A madrugada estava tendo seus primeiros segundos de vida quando Noelle havia chegado para me encarar. Fitou-me por um longo tempo sem proferir uma palavra sequer, e depois de nossa distância de dez metros ter diminuído, ela correu para me abraçar. Senti o corpo familiar tendo contanto de afeto com o meu, e naquele momento eu só poderia dizer que a amo.

Não é o mesmo tipo de amor que tenho por Alice, é claro. É diferente, mas ainda assim ela era uma das minhas pessoas favoritas no mundo. Acho que no fundo, éramos como chuva e sol, intensos e inseparáveis.

“Me desculpa, por tudo...” Sussurrei nos ouvidos de Noelle.

“Não irei te desculpar! Há menos que você queira sair comigo agora.” Seu tom de voz estava um pouco invocado.

Olhei para meu pai que estava logo atrás de mim. Ele balançou a cabeça num gesto positivo, me dando permissão para sair com ela. Despedi-me dele e de João Paulo com um abraço, pedindo para que cuidassem bem de Alice. Entrei rapidamente no carro preto, cumprimentando o motorista com um aperto de mãos.

“Quem é ele?” Perguntei a Noelle, referindo-me ao homem que estava no volante.

“Um primo meu. Somos um pouco parecidos, por isso deve ter achado ele familiar ou algo do tipo. Não me lembro de vocês terem se visto pessoalmente.”

“Pois é, eu também não me lembro” Assenti.

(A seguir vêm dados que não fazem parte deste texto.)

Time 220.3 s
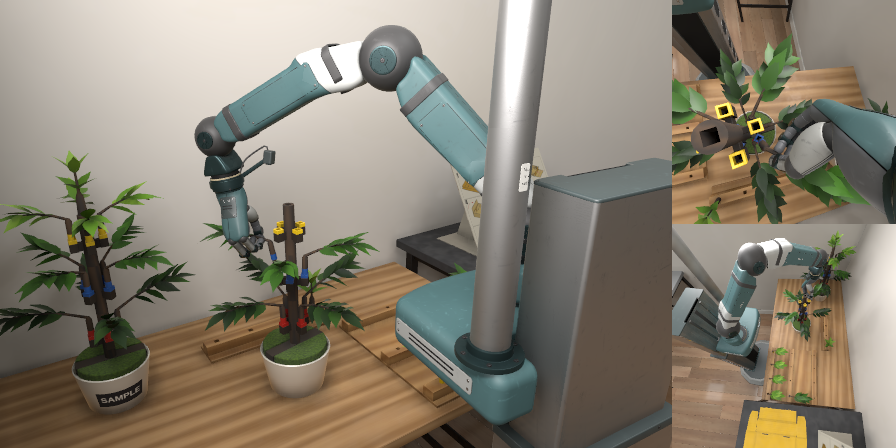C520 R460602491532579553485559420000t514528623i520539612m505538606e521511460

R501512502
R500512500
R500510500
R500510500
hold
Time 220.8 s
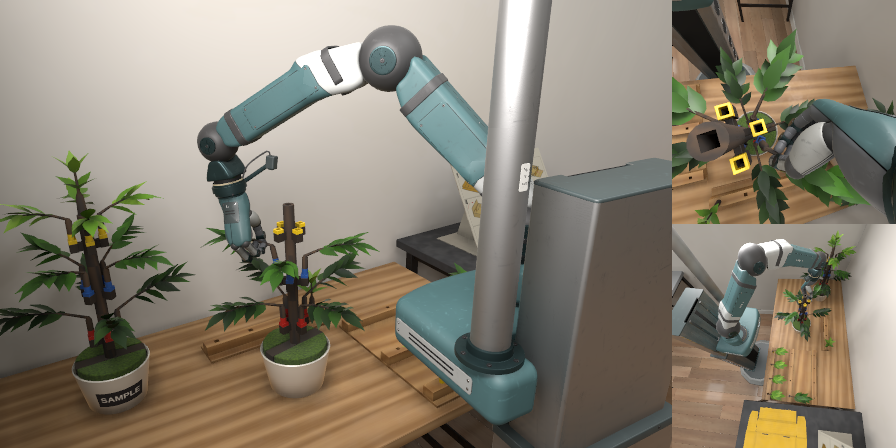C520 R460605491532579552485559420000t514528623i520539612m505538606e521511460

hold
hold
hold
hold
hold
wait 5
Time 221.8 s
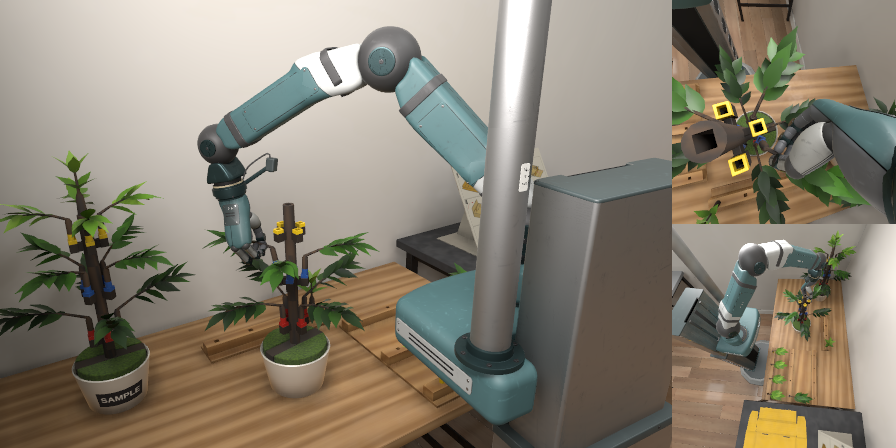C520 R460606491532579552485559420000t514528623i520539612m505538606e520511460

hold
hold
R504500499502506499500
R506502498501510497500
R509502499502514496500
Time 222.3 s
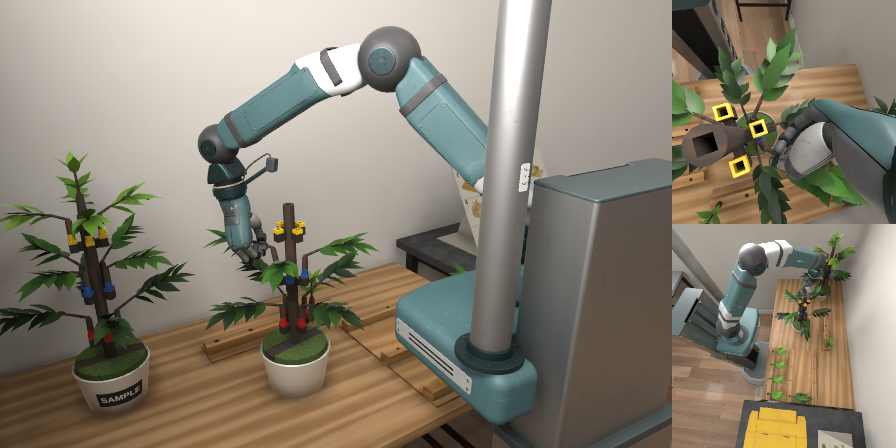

Passamos em velocidade alta por algumas ruas escuras, até pegar a estrada para o litoral de São Paulo. As rodovias estavam vazias, e haviam somente caminhões que exportavam produtos na estrada. Fiquei encarando a menina de olhos azuis por algum tempo, e embora fosse de noite, ela ainda estava usando óculos escuros.

“Porque você tá usando óculos escuros de noite? E para onde estamos indo?” Perguntei, franzindo a sobrancelha de curiosidade.

“Primeiro: porque eu uso o que eu quiser e bem entender. Segundo: estamos indo pro inferno, lugar onde aquela Alice deveria ter ido.”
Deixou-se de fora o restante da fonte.